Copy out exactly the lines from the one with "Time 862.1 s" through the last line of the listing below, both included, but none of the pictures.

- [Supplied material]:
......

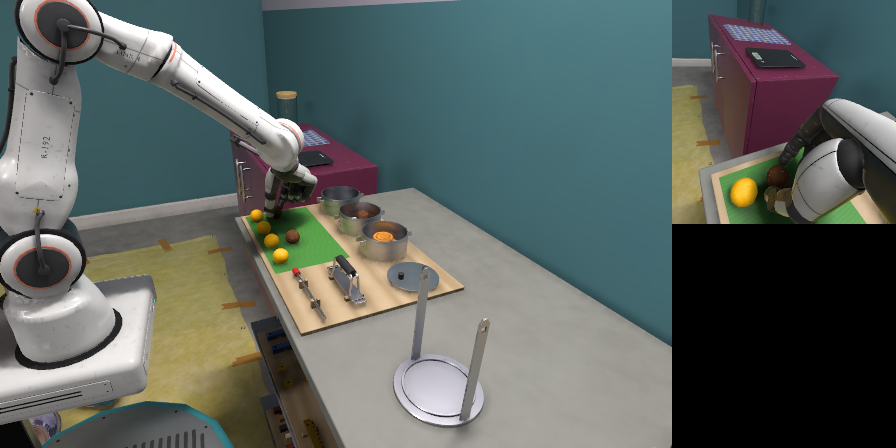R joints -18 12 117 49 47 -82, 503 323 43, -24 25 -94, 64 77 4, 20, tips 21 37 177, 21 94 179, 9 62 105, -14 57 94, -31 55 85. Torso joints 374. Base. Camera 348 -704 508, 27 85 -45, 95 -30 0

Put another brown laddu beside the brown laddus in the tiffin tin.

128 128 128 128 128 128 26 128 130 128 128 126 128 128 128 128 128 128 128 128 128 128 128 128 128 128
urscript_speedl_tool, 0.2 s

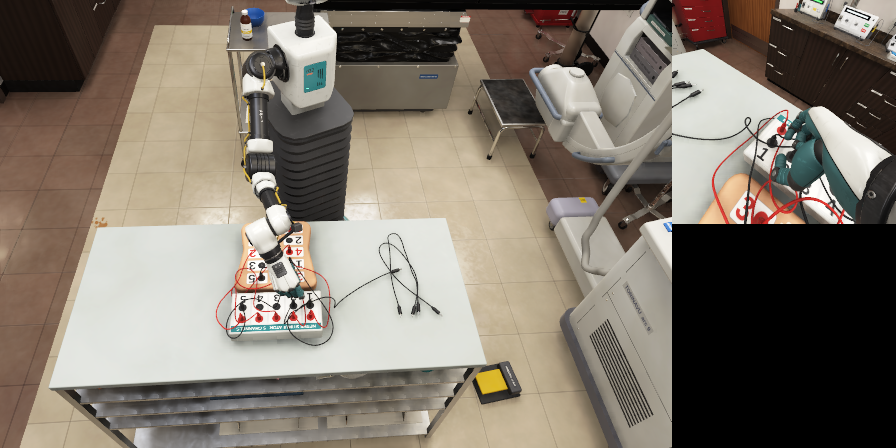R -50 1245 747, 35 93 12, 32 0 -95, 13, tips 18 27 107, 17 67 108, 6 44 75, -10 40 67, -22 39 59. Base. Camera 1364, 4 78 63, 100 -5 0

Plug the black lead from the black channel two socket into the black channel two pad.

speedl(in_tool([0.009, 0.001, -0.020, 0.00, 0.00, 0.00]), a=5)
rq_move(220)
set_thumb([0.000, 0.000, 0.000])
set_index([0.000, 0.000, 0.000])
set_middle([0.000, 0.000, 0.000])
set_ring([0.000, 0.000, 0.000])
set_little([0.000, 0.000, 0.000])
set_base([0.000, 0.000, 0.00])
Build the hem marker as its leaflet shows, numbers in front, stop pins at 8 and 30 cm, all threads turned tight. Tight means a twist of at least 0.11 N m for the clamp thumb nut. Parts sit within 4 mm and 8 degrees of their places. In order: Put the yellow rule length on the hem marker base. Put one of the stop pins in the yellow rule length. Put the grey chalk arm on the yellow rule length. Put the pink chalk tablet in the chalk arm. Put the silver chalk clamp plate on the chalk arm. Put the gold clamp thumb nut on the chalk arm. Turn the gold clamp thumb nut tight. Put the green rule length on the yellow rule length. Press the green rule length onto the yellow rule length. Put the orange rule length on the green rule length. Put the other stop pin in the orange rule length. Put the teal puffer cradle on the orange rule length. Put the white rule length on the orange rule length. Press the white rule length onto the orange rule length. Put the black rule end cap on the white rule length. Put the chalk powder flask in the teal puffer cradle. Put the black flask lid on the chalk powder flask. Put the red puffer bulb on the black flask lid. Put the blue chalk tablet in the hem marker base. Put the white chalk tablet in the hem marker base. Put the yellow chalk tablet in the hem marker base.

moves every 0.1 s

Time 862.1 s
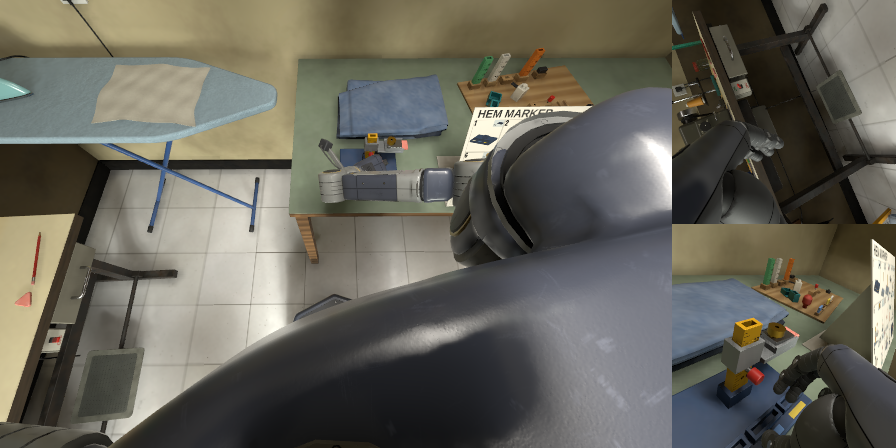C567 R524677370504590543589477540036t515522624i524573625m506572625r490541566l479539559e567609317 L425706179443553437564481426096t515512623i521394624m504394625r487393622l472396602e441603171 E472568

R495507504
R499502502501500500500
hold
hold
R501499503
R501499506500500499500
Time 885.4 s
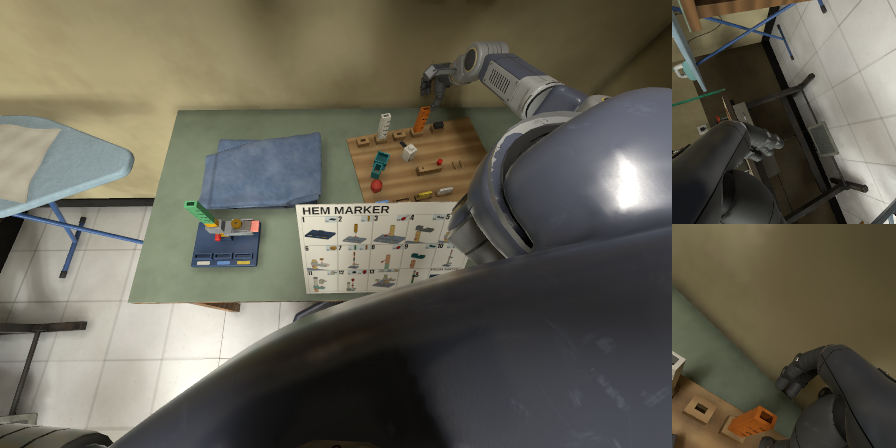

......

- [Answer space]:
Time 862.1 s
C567 R524677370504590543589477540036t515522624i524573625m506572625r490541566l479539559e567609317 L425706179443553437564481426096t515512623i521394624m504394625r487393622l472396602e441603171 E472568

R495507504
R499502502501500500500
hold
hold
R501499503
R501499506500500499500
Time 885.4 s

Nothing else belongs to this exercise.